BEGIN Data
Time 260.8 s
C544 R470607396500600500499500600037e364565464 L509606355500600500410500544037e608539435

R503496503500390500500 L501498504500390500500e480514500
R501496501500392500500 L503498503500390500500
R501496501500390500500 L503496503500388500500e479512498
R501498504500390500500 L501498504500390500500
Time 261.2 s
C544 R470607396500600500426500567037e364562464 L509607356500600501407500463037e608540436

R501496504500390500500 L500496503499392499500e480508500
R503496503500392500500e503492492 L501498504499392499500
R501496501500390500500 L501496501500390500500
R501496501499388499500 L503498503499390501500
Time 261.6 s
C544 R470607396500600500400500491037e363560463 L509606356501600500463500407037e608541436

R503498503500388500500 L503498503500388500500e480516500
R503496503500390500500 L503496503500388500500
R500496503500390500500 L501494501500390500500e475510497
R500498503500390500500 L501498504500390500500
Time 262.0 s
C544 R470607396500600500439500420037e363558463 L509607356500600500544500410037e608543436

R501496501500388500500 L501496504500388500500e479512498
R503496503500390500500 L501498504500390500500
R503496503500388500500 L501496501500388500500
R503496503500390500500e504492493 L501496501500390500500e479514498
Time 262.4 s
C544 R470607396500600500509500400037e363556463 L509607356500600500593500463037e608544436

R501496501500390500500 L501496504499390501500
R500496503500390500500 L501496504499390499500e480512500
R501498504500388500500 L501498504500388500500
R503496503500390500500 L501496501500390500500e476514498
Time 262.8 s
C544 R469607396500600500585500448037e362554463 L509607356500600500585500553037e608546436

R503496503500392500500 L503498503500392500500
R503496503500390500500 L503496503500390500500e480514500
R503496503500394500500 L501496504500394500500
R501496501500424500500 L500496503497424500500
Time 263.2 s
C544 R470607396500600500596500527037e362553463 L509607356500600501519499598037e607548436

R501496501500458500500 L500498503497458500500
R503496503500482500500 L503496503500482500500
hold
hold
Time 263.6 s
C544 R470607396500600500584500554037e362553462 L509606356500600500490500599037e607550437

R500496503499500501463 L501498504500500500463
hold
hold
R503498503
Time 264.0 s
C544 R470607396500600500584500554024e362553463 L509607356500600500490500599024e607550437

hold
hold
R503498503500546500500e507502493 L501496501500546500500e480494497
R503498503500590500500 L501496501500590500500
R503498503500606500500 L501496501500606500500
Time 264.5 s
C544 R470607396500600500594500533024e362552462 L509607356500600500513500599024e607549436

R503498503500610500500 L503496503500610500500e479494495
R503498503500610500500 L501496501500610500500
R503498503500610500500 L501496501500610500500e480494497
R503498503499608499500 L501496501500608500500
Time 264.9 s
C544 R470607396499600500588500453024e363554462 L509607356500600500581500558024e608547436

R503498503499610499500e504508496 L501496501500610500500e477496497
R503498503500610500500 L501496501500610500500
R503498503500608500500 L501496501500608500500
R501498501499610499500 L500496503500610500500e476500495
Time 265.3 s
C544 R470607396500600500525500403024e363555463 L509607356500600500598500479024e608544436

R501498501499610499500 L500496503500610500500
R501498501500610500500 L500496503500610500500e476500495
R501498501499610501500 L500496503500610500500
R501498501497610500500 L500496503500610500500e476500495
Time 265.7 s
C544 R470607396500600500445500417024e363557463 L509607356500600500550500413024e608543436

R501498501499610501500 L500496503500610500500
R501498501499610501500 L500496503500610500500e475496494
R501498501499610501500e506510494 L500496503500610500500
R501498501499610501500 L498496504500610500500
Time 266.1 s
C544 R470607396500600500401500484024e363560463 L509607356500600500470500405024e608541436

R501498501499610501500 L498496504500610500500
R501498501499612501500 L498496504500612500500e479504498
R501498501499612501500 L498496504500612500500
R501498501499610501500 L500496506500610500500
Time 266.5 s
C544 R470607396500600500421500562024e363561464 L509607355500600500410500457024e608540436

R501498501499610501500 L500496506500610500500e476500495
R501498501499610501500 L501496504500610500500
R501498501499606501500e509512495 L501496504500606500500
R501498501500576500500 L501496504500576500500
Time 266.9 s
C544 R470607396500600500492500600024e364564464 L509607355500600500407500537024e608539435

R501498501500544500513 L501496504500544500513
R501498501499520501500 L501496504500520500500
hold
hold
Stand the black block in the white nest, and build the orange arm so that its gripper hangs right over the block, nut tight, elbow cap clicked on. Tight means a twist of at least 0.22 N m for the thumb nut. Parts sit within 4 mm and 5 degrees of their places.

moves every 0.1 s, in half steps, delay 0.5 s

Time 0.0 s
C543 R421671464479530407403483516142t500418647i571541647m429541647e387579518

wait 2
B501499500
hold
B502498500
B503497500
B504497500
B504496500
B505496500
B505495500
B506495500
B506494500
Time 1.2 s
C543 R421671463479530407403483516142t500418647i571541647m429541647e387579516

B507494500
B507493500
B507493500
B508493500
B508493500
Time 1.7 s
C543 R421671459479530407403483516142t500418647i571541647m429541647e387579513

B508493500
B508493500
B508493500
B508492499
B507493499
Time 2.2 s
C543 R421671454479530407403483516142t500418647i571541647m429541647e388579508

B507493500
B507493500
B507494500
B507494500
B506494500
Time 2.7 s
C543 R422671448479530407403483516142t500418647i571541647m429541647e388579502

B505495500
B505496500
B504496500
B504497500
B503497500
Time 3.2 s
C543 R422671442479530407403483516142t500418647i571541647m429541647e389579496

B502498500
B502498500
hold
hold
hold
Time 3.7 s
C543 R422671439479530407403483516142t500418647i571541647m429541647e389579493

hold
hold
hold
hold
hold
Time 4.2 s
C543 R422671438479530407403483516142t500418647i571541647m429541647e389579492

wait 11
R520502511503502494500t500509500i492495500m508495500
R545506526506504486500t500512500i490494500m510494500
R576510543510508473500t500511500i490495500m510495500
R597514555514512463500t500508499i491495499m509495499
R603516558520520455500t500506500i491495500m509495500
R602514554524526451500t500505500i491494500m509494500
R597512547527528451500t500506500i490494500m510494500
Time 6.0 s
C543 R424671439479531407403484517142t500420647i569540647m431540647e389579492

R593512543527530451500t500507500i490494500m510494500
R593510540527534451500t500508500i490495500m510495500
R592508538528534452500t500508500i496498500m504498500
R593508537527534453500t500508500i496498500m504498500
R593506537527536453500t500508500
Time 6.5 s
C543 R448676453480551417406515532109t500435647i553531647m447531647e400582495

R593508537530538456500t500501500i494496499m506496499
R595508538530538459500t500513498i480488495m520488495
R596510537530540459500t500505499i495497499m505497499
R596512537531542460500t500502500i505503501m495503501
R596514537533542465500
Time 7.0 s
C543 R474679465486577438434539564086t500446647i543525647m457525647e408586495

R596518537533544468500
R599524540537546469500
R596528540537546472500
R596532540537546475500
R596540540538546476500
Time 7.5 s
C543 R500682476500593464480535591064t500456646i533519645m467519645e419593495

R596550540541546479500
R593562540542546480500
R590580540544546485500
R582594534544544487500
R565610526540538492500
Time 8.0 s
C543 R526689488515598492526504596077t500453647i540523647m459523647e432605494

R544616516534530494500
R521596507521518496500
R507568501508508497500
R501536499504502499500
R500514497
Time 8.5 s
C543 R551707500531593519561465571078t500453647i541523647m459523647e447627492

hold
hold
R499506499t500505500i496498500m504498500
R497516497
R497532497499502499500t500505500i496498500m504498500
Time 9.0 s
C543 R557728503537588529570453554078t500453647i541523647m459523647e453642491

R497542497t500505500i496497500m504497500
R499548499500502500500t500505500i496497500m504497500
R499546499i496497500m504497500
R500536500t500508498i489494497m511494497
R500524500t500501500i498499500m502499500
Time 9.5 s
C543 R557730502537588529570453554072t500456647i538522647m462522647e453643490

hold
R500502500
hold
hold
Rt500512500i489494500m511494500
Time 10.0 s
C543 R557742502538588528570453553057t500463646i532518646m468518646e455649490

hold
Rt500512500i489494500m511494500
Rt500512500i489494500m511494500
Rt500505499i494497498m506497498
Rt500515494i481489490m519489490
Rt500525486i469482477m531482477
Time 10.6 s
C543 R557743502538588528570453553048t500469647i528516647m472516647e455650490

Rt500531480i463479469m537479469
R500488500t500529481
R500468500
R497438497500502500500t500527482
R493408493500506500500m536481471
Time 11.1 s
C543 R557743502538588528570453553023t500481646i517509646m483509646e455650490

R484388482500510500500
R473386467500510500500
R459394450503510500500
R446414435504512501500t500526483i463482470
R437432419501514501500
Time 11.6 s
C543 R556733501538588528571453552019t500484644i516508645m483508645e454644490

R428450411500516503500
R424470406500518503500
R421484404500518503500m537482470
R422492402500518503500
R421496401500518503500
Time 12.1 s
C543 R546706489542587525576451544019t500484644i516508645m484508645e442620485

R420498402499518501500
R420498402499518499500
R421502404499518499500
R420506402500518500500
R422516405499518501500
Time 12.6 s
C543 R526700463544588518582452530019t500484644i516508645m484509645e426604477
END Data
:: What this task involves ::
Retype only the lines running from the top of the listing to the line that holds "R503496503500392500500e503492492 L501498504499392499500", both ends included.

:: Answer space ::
Time 260.8 s
C544 R470607396500600500499500600037e364565464 L509606355500600500410500544037e608539435

R503496503500390500500 L501498504500390500500e480514500
R501496501500392500500 L503498503500390500500
R501496501500390500500 L503496503500388500500e479512498
R501498504500390500500 L501498504500390500500
Time 261.2 s
C544 R470607396500600500426500567037e364562464 L509607356500600501407500463037e608540436

R501496504500390500500 L500496503499392499500e480508500
R503496503500392500500e503492492 L501498504499392499500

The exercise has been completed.